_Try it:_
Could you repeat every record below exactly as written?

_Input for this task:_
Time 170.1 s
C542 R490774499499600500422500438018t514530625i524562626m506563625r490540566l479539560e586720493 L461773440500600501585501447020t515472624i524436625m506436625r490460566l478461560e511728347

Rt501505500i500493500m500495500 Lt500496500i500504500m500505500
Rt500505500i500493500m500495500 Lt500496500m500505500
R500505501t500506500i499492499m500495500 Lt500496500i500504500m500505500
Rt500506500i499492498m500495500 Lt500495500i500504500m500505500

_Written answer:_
Time 170.1 s
C542 R490774499499600500422500438018t514530625i524562626m506563625r490540566l479539560e586720493 L461773440500600501585501447020t515472624i524436625m506436625r490460566l478461560e511728347

Rt501505500i500493500m500495500 Lt500496500i500504500m500505500
Rt500505500i500493500m500495500 Lt500496500m500505500
R500505501t500506500i499492499m500495500 Lt500496500i500504500m500505500
Rt500506500i499492498m500495500 Lt500495500i500504500m500505500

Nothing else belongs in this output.